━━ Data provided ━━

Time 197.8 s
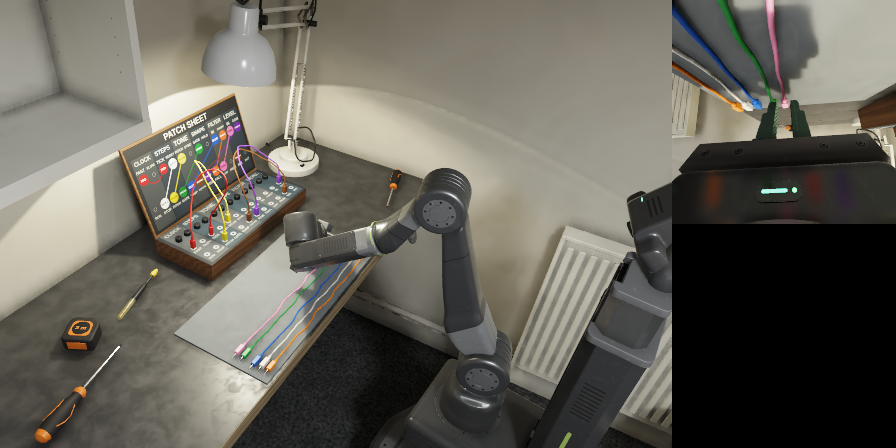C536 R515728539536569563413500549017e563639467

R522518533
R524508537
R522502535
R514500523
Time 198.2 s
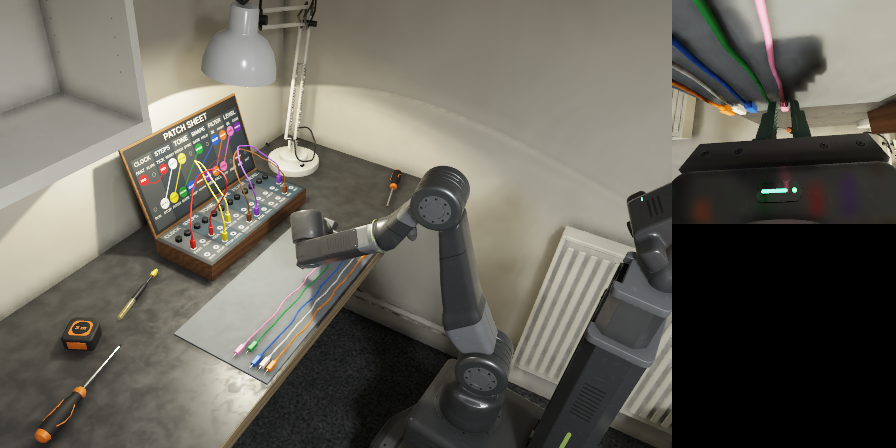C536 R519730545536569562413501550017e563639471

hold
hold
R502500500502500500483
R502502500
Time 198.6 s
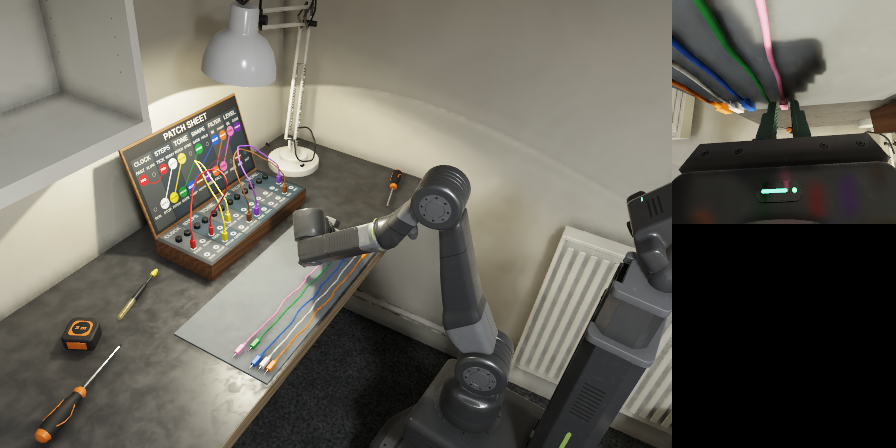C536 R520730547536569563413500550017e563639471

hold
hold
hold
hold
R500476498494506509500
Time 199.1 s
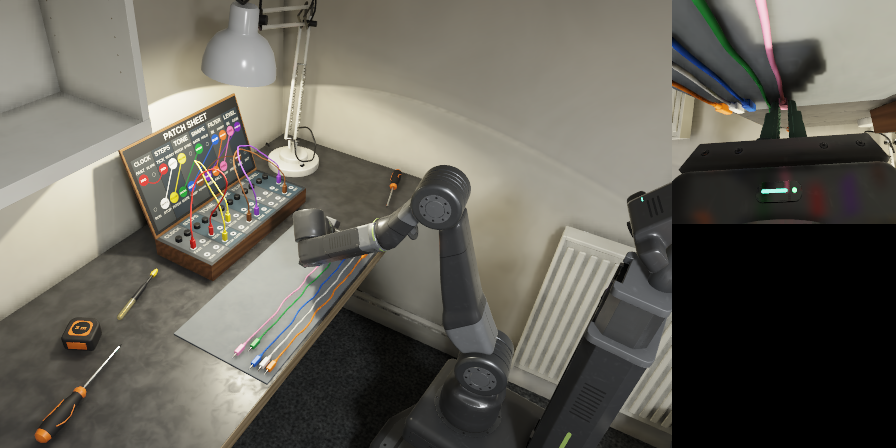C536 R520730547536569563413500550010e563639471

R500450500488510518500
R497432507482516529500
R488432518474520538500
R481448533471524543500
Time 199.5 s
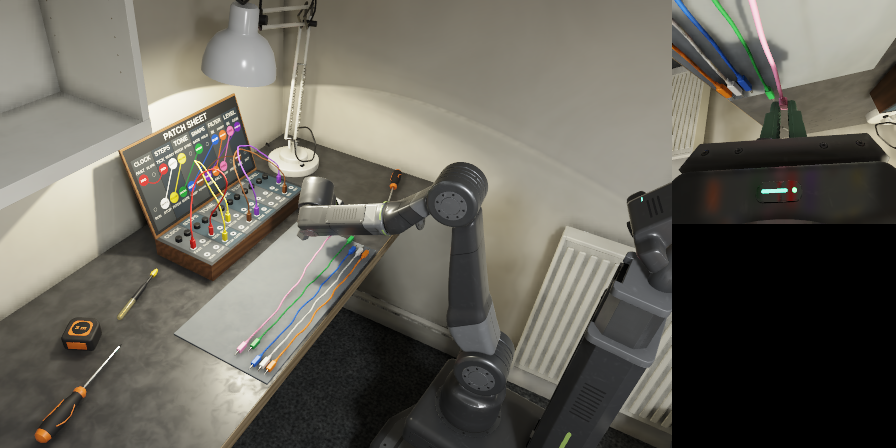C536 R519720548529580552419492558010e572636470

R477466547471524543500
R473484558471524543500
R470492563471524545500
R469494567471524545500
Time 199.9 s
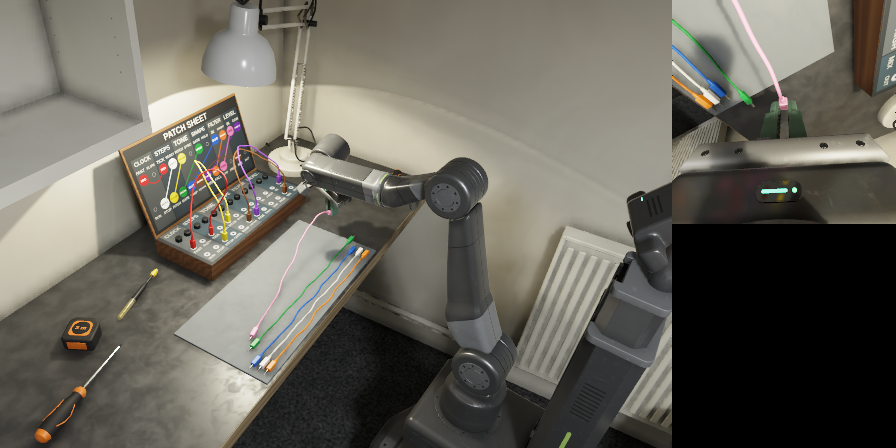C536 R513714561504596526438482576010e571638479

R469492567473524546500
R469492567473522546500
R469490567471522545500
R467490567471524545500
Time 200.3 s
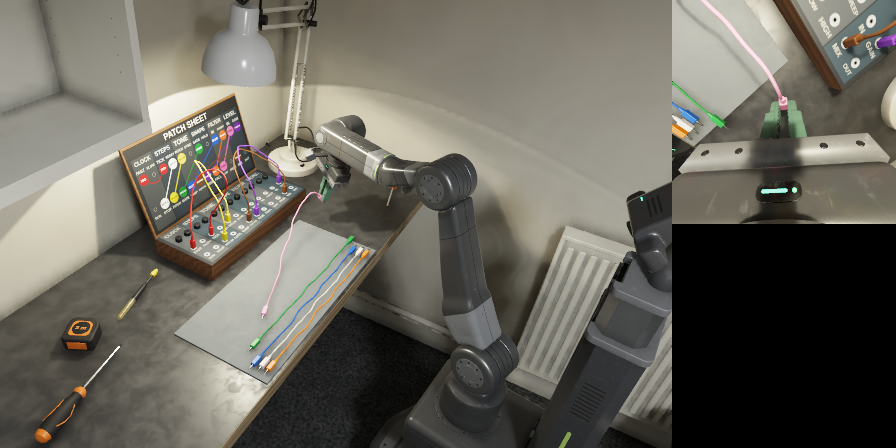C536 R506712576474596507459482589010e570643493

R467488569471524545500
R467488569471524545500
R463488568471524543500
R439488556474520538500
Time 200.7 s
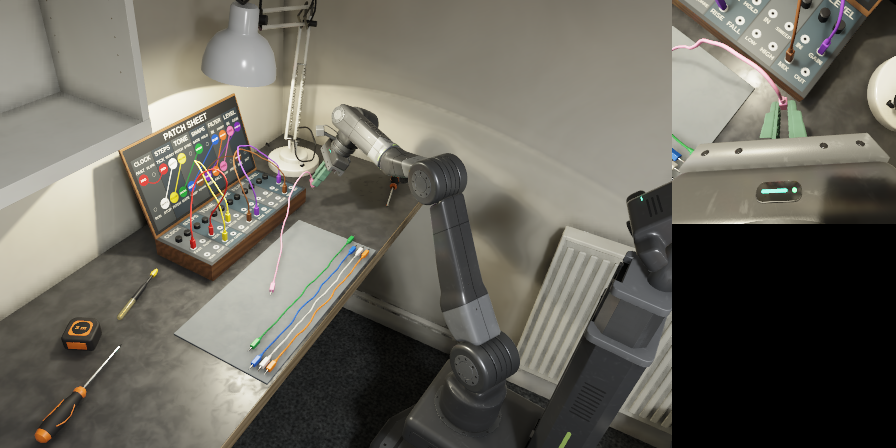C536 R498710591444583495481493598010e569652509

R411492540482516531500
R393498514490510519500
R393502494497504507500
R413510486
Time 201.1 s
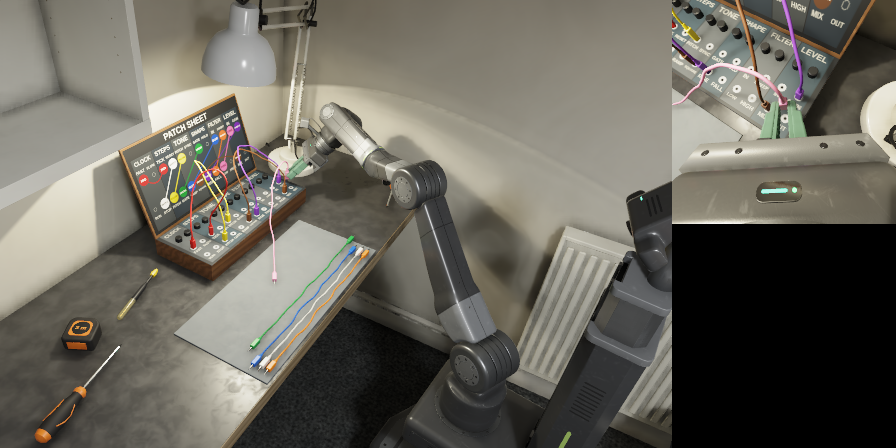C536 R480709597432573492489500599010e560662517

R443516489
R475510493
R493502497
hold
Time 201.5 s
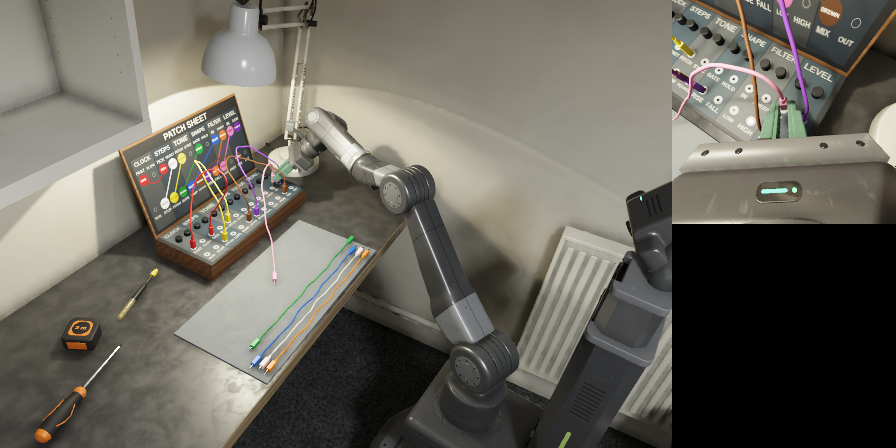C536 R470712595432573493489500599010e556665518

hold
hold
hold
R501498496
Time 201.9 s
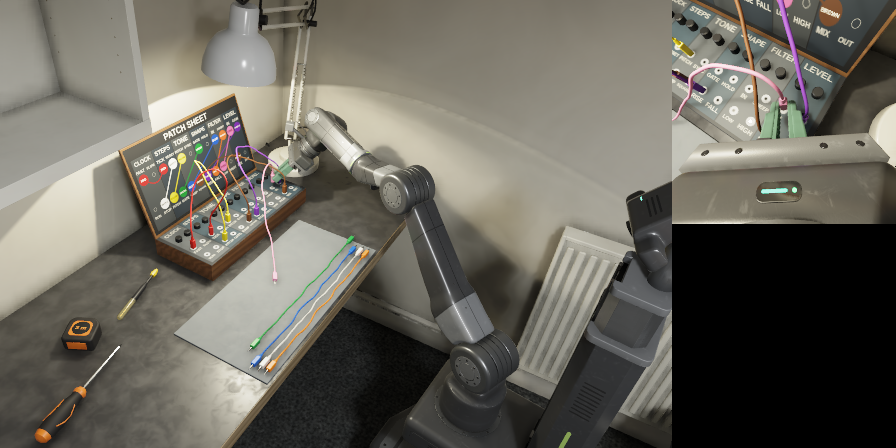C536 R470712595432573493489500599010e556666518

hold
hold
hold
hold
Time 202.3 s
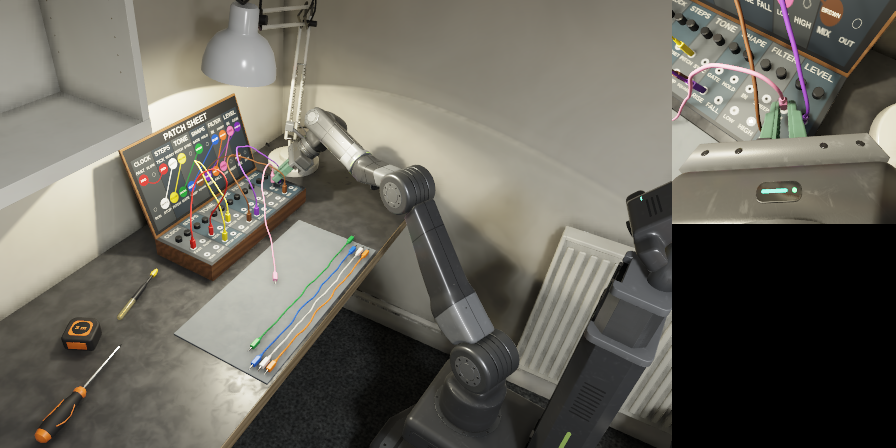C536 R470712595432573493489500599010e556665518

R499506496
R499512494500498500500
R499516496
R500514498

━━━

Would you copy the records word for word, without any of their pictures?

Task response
Time 197.8 s
C536 R515728539536569563413500549017e563639467

R522518533
R524508537
R522502535
R514500523
Time 198.2 s
C536 R519730545536569562413501550017e563639471

hold
hold
R502500500502500500483
R502502500
Time 198.6 s
C536 R520730547536569563413500550017e563639471

hold
hold
hold
hold
R500476498494506509500
Time 199.1 s
C536 R520730547536569563413500550010e563639471

R500450500488510518500
R497432507482516529500
R488432518474520538500
R481448533471524543500
Time 199.5 s
C536 R519720548529580552419492558010e572636470

R477466547471524543500
R473484558471524543500
R470492563471524545500
R469494567471524545500
Time 199.9 s
C536 R513714561504596526438482576010e571638479

R469492567473524546500
R469492567473522546500
R469490567471522545500
R467490567471524545500
Time 200.3 s
C536 R506712576474596507459482589010e570643493

R467488569471524545500
R467488569471524545500
R463488568471524543500
R439488556474520538500
Time 200.7 s
C536 R498710591444583495481493598010e569652509

R411492540482516531500
R393498514490510519500
R393502494497504507500
R413510486
Time 201.1 s
C536 R480709597432573492489500599010e560662517

R443516489
R475510493
R493502497
hold
Time 201.5 s
C536 R470712595432573493489500599010e556665518

hold
hold
hold
R501498496
Time 201.9 s
C536 R470712595432573493489500599010e556666518

hold
hold
hold
hold
Time 202.3 s
C536 R470712595432573493489500599010e556665518

R499506496
R499512494500498500500
R499516496
R500514498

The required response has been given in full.